When researchers studied the stomach contents of some 325 nesting eagles (birds killed under Alaska’s predator control program, in effect from 1917 to 1952), they found pollock and cod in about a third of them. They also found that pollock were the most frequently consumed fish during May and June before salmon spawning began and during a critical time for eagles nesting and raising young.

Care Until Eaglets Leave the Nest

Besides feeding their youngsters several times a day, eagle parents also must “brood” them, or keep them warm. Even though they go through two different plumages of downy feathers, eaglets are unable to keep themselves warm for a number of weeks. For the first month, one or the other parent is seldom away from the nest. Once nestlings are about a month old, they begin sprouting flight and contour feathers amid their down, but still the parents must protect them if there is rain, wind, or too much sun.
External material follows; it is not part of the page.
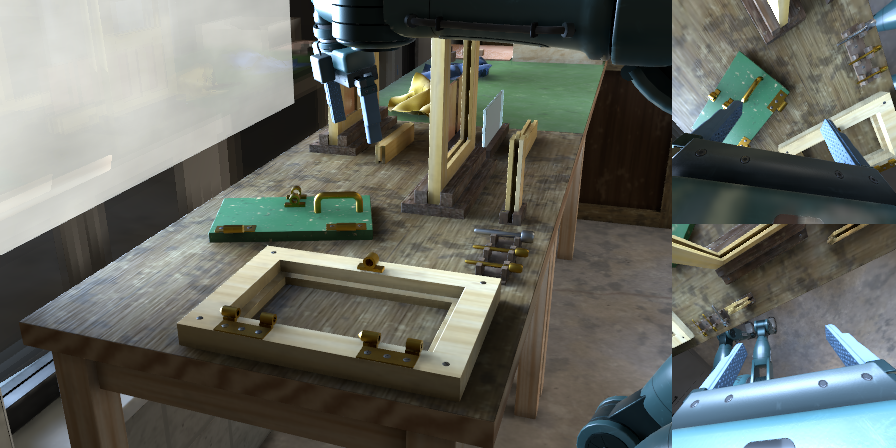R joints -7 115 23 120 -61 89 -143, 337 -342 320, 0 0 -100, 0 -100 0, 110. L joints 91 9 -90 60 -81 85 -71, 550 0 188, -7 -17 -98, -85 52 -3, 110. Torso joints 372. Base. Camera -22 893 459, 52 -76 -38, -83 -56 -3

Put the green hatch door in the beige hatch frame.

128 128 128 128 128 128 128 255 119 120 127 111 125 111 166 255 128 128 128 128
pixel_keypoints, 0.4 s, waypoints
When the parents are away from the nest, older eaglets seem to prepare for their adult life by playing. They may flap their wings, jump around in the nest, fight with one another, or play tug of war with sticks. Some eaglets are so aggressive they attack their parents when they bring food to the nest; in that case, the parents just fly by the nest and drop food off, faithful to their duties but unwilling to put up with their offspring!

Once eaglets have developed most of their wing and tail feathers (usually when they’re 11 to 12 weeks old), they are ready to fledge, or leave the nest. Some leave on their own. Others need to be lured away, perhaps by a parent flying overhead with food and calling to them.

In The Bald Eagle, Stalmaster estimates that perhaps half of all fledglings fall to the ground after their first flight. Whether they fall or successfully land in trees near the nest, the parents will often, but not always, bring them food. Some studies found that most fledglings stayed within a mile of the nest for six to eight weeks, and some eaglets returned to the nest to pick up food their parents had cached.
We can hardly overstate the value of spawned out salmon to juvenile eagles that have left the nest but are not yet very skilled at hunting. Juvenile eagles are probably very much dependent for their survival on salmon carcasses washed up on beaches or riverbanks, or dragged to shore and abandoned by bears.

As winter approaches, juvenile eagles tend to travel more widely than adults. Some young eagles travel as far south as British Columbia or Washington state in search of accessible food. Meanwhile their parents—relieved at last from their tremendous responsibilities—are free to forage beyond their nesting territories, perhaps even traveling to winter feeding grounds such as the Chilkat Valley near Haines. Those that are likely to nest again the next year, however, may remain near their territory or occasionally return to assert ownership throughout the winter.